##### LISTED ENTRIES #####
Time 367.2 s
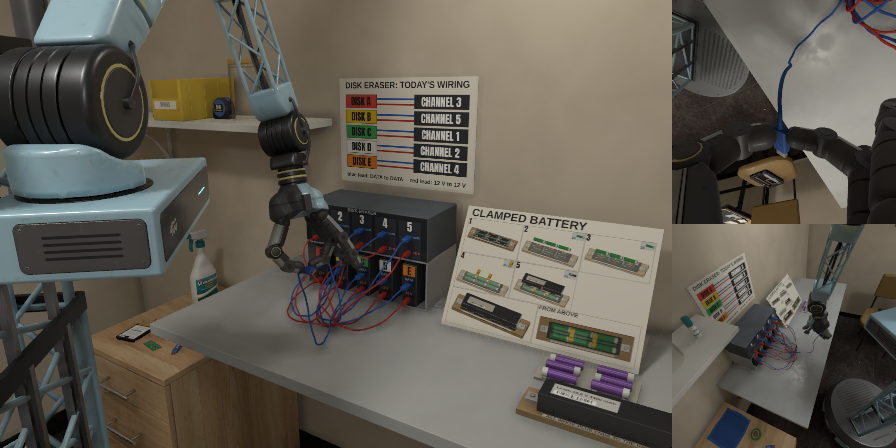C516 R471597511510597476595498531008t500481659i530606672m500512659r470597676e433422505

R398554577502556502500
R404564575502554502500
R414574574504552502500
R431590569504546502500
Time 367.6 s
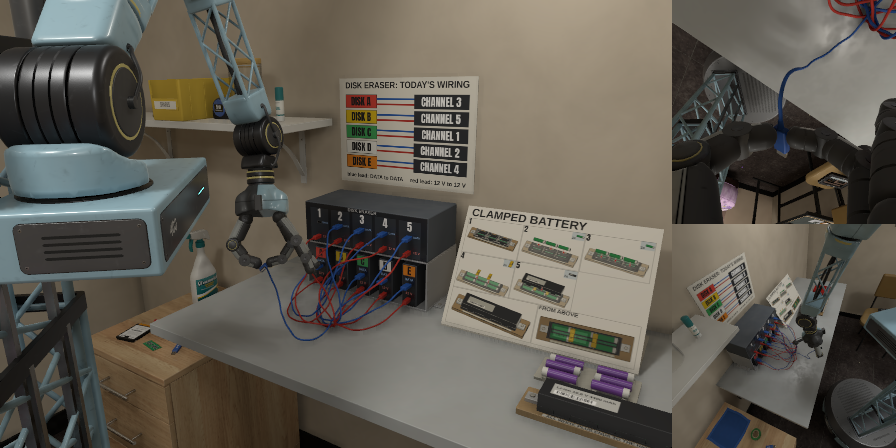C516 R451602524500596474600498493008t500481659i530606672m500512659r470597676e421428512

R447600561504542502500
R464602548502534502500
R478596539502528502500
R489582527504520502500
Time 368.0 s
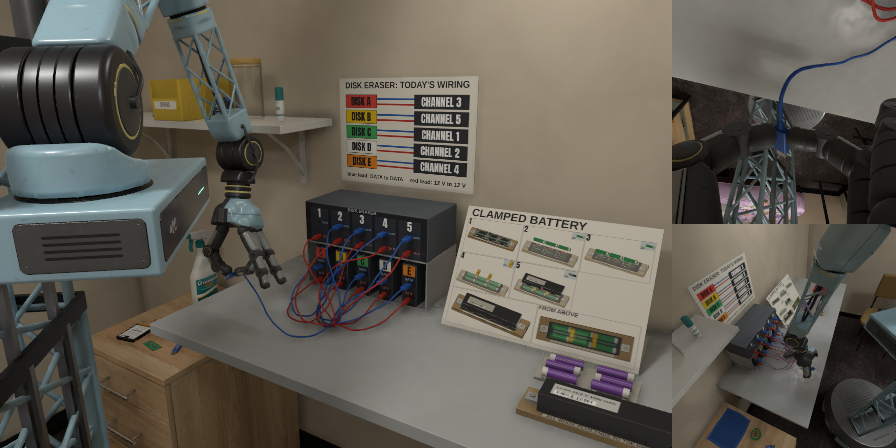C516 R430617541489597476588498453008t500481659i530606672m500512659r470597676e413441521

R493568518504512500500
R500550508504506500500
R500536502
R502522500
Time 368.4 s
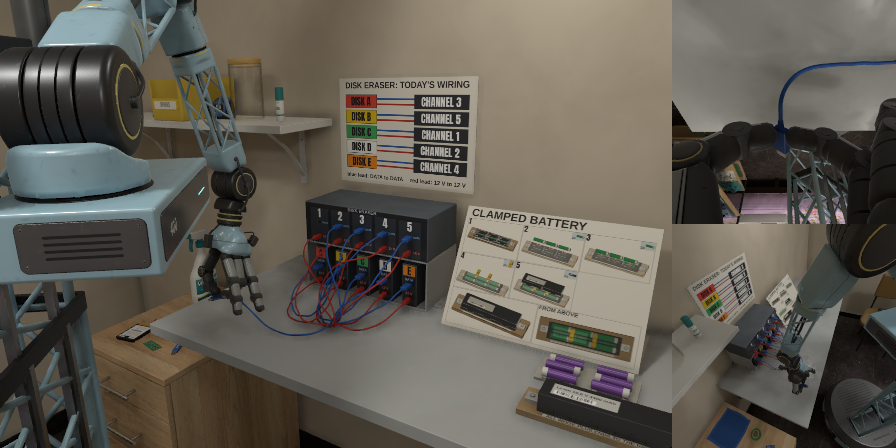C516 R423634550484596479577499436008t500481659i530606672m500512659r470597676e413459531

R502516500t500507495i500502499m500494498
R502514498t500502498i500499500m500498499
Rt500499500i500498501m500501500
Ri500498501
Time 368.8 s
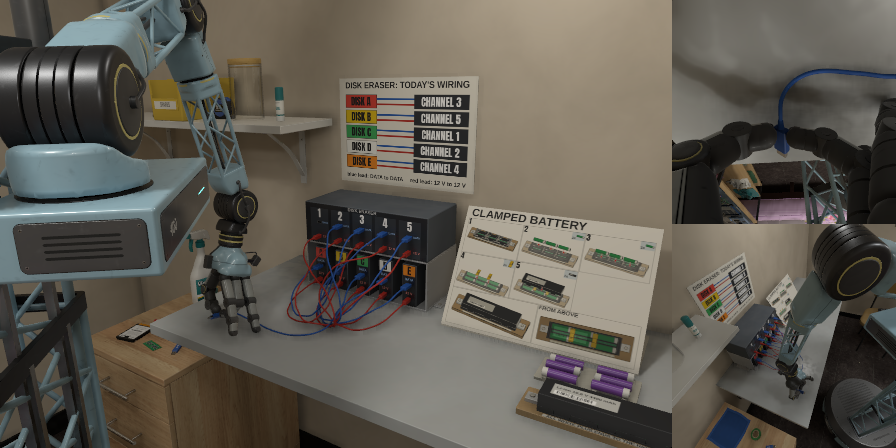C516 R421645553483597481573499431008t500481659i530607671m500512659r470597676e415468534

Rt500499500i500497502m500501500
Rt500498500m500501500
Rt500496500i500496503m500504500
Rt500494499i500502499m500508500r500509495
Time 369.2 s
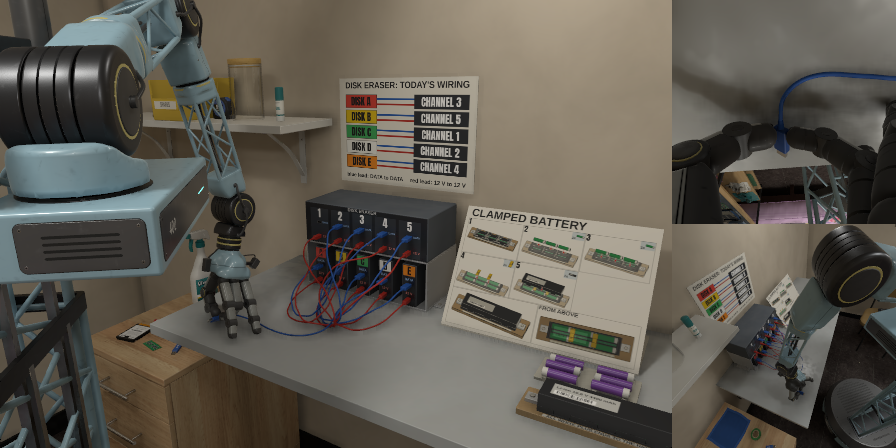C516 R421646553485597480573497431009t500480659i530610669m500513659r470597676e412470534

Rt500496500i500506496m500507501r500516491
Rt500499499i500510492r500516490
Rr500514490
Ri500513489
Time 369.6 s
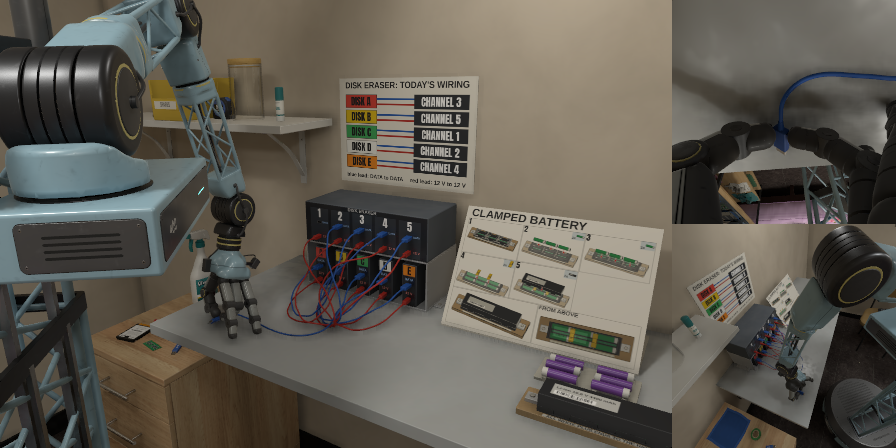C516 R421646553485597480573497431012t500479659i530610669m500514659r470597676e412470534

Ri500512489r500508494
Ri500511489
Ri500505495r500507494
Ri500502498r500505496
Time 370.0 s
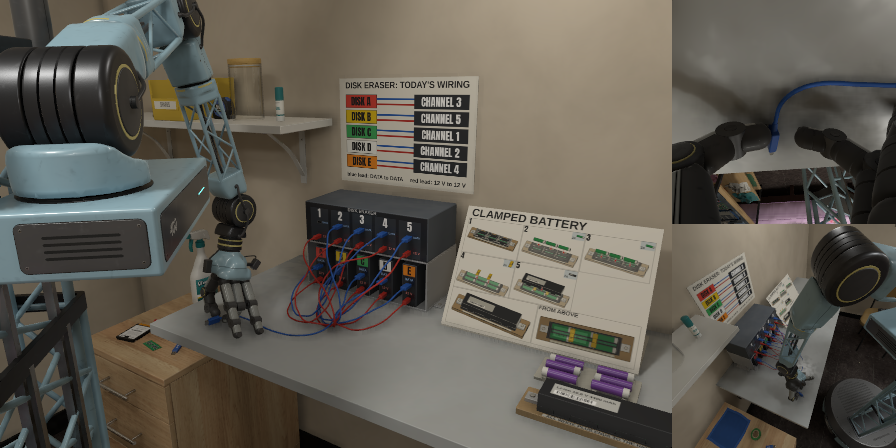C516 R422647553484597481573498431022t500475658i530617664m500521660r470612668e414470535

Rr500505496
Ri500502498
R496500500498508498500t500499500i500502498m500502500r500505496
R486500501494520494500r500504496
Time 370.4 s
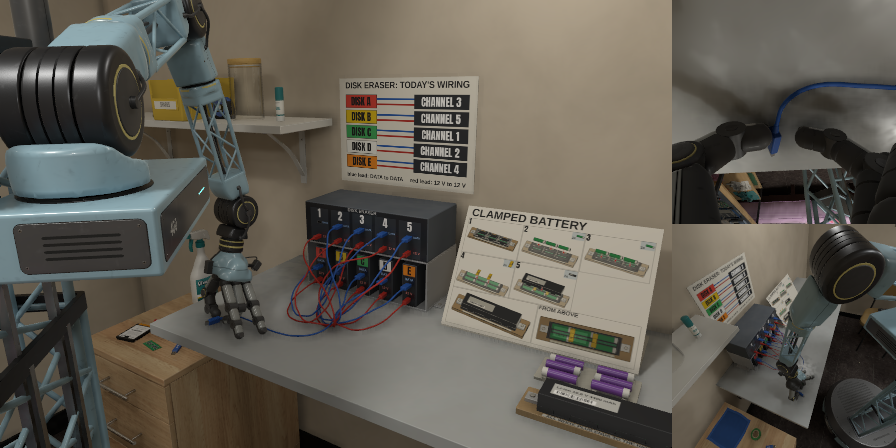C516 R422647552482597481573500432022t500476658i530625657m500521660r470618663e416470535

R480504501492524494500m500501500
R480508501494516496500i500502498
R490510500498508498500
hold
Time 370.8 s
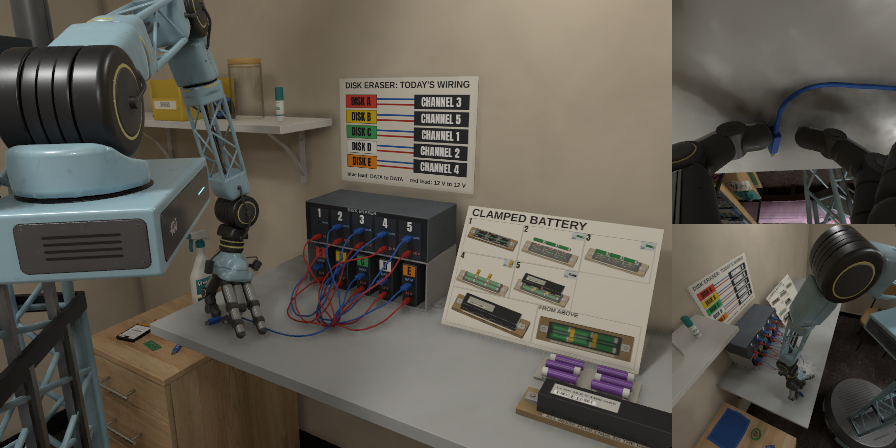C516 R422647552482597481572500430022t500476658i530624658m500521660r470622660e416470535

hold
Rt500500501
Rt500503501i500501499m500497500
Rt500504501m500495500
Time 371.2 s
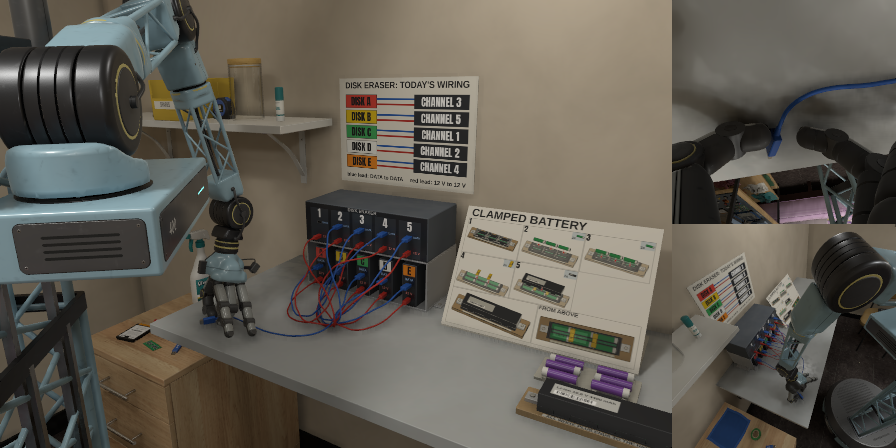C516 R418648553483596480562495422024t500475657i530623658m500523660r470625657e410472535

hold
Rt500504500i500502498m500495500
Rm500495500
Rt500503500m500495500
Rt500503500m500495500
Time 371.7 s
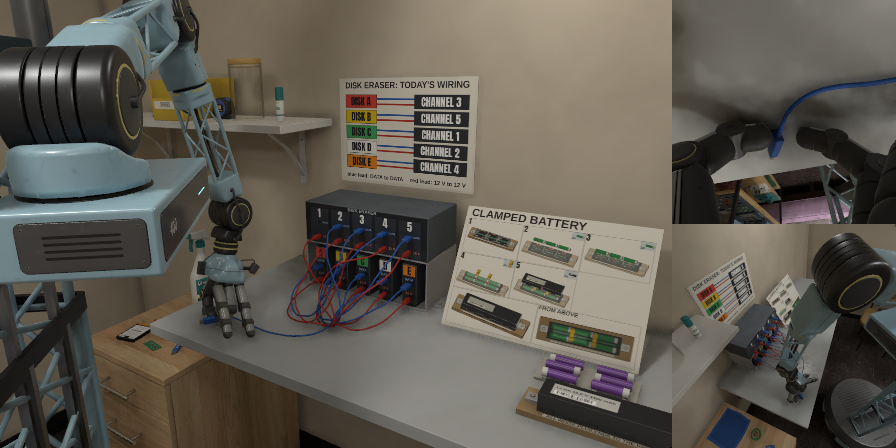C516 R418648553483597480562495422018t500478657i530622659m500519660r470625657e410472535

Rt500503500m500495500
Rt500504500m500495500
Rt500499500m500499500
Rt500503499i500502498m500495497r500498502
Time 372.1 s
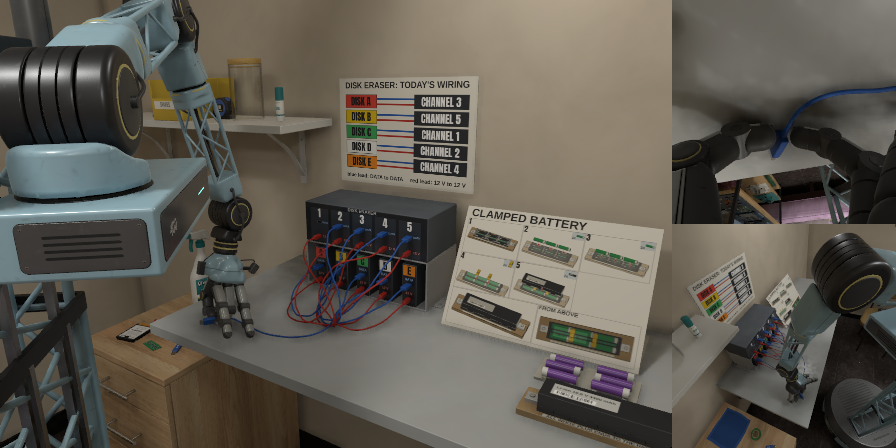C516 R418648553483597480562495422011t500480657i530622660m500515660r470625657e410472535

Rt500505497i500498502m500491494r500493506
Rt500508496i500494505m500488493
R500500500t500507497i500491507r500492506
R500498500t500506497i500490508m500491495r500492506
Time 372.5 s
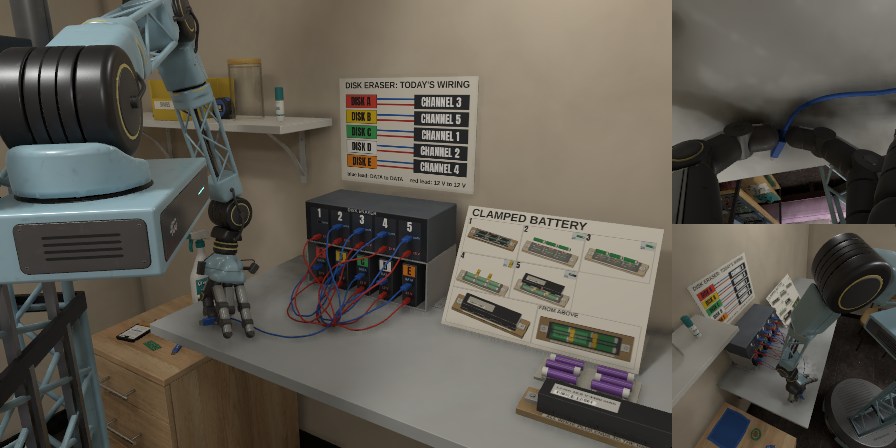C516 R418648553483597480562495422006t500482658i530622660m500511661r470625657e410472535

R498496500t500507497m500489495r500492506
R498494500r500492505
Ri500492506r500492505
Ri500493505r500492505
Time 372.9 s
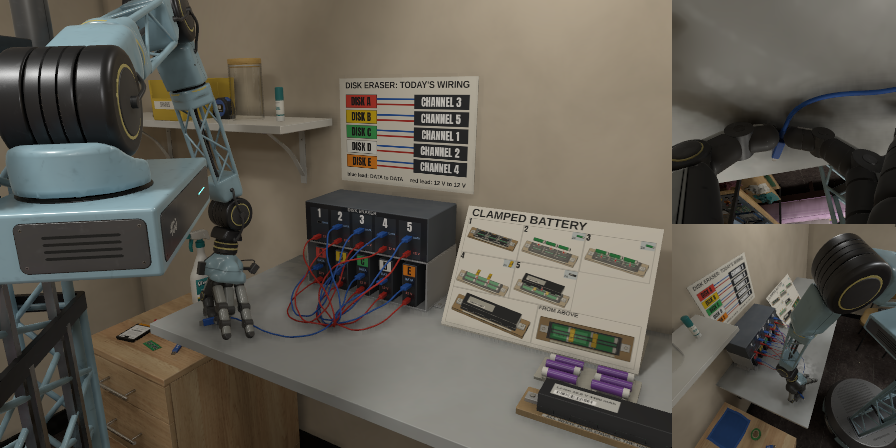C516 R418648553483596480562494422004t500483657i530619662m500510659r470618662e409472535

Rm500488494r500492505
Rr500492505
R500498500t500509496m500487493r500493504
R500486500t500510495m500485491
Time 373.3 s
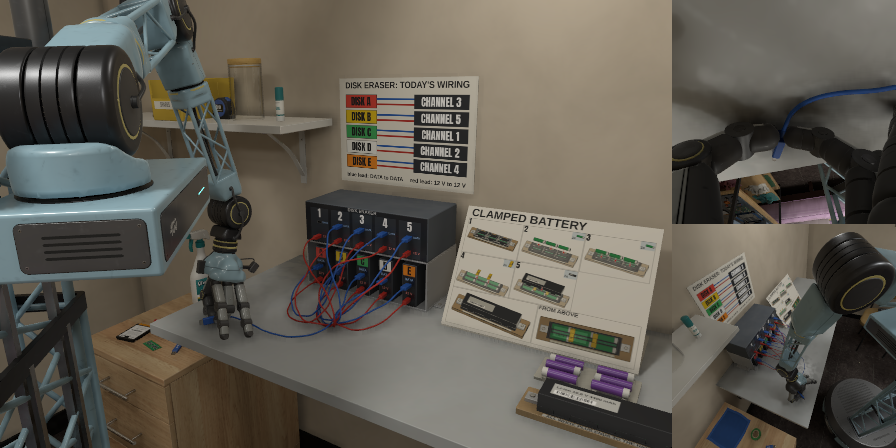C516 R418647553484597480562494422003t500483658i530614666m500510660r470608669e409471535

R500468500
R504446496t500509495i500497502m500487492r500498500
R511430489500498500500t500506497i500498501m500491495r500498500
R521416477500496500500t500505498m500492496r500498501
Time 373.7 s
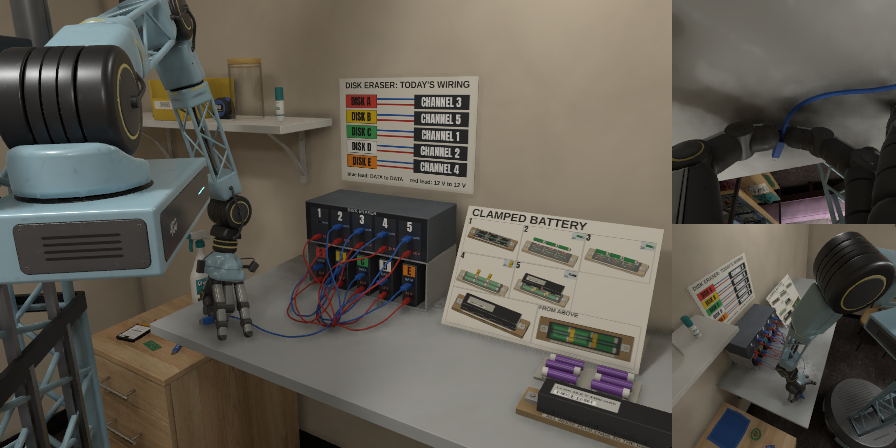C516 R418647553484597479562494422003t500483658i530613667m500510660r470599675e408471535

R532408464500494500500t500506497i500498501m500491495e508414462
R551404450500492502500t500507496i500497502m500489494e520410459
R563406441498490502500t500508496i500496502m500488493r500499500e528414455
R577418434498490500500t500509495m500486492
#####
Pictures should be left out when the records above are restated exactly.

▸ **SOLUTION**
Time 367.2 s
C516 R471597511510597476595498531008t500481659i530606672m500512659r470597676e433422505

R398554577502556502500
R404564575502554502500
R414574574504552502500
R431590569504546502500
Time 367.6 s
C516 R451602524500596474600498493008t500481659i530606672m500512659r470597676e421428512

R447600561504542502500
R464602548502534502500
R478596539502528502500
R489582527504520502500
Time 368.0 s
C516 R430617541489597476588498453008t500481659i530606672m500512659r470597676e413441521

R493568518504512500500
R500550508504506500500
R500536502
R502522500
Time 368.4 s
C516 R423634550484596479577499436008t500481659i530606672m500512659r470597676e413459531

R502516500t500507495i500502499m500494498
R502514498t500502498i500499500m500498499
Rt500499500i500498501m500501500
Ri500498501
Time 368.8 s
C516 R421645553483597481573499431008t500481659i530607671m500512659r470597676e415468534

Rt500499500i500497502m500501500
Rt500498500m500501500
Rt500496500i500496503m500504500
Rt500494499i500502499m500508500r500509495
Time 369.2 s
C516 R421646553485597480573497431009t500480659i530610669m500513659r470597676e412470534

Rt500496500i500506496m500507501r500516491
Rt500499499i500510492r500516490
Rr500514490
Ri500513489
Time 369.6 s
C516 R421646553485597480573497431012t500479659i530610669m500514659r470597676e412470534

Ri500512489r500508494
Ri500511489
Ri500505495r500507494
Ri500502498r500505496
Time 370.0 s
C516 R422647553484597481573498431022t500475658i530617664m500521660r470612668e414470535

Rr500505496
Ri500502498
R496500500498508498500t500499500i500502498m500502500r500505496
R486500501494520494500r500504496
Time 370.4 s
C516 R422647552482597481573500432022t500476658i530625657m500521660r470618663e416470535

R480504501492524494500m500501500
R480508501494516496500i500502498
R490510500498508498500
hold
Time 370.8 s
C516 R422647552482597481572500430022t500476658i530624658m500521660r470622660e416470535

hold
Rt500500501
Rt500503501i500501499m500497500
Rt500504501m500495500
Time 371.2 s
C516 R418648553483596480562495422024t500475657i530623658m500523660r470625657e410472535

hold
Rt500504500i500502498m500495500
Rm500495500
Rt500503500m500495500
Rt500503500m500495500
Time 371.7 s
C516 R418648553483597480562495422018t500478657i530622659m500519660r470625657e410472535

Rt500503500m500495500
Rt500504500m500495500
Rt500499500m500499500
Rt500503499i500502498m500495497r500498502
Time 372.1 s
C516 R418648553483597480562495422011t500480657i530622660m500515660r470625657e410472535

Rt500505497i500498502m500491494r500493506
Rt500508496i500494505m500488493
R500500500t500507497i500491507r500492506
R500498500t500506497i500490508m500491495r500492506
Time 372.5 s
C516 R418648553483597480562495422006t500482658i530622660m500511661r470625657e410472535

R498496500t500507497m500489495r500492506
R498494500r500492505
Ri500492506r500492505
Ri500493505r500492505
Time 372.9 s
C516 R418648553483596480562494422004t500483657i530619662m500510659r470618662e409472535

Rm500488494r500492505
Rr500492505
R500498500t500509496m500487493r500493504
R500486500t500510495m500485491
Time 373.3 s
C516 R418647553484597480562494422003t500483658i530614666m500510660r470608669e409471535

R500468500
R504446496t500509495i500497502m500487492r500498500
R511430489500498500500t500506497i500498501m500491495r500498500
R521416477500496500500t500505498m500492496r500498501
Time 373.7 s
C516 R418647553484597479562494422003t500483658i530613667m500510660r470599675e408471535

R532408464500494500500t500506497i500498501m500491495e508414462
R551404450500492502500t500507496i500497502m500489494e520410459
R563406441498490502500t500508496i500496502m500488493r500499500e528414455
R577418434498490500500t500509495m500486492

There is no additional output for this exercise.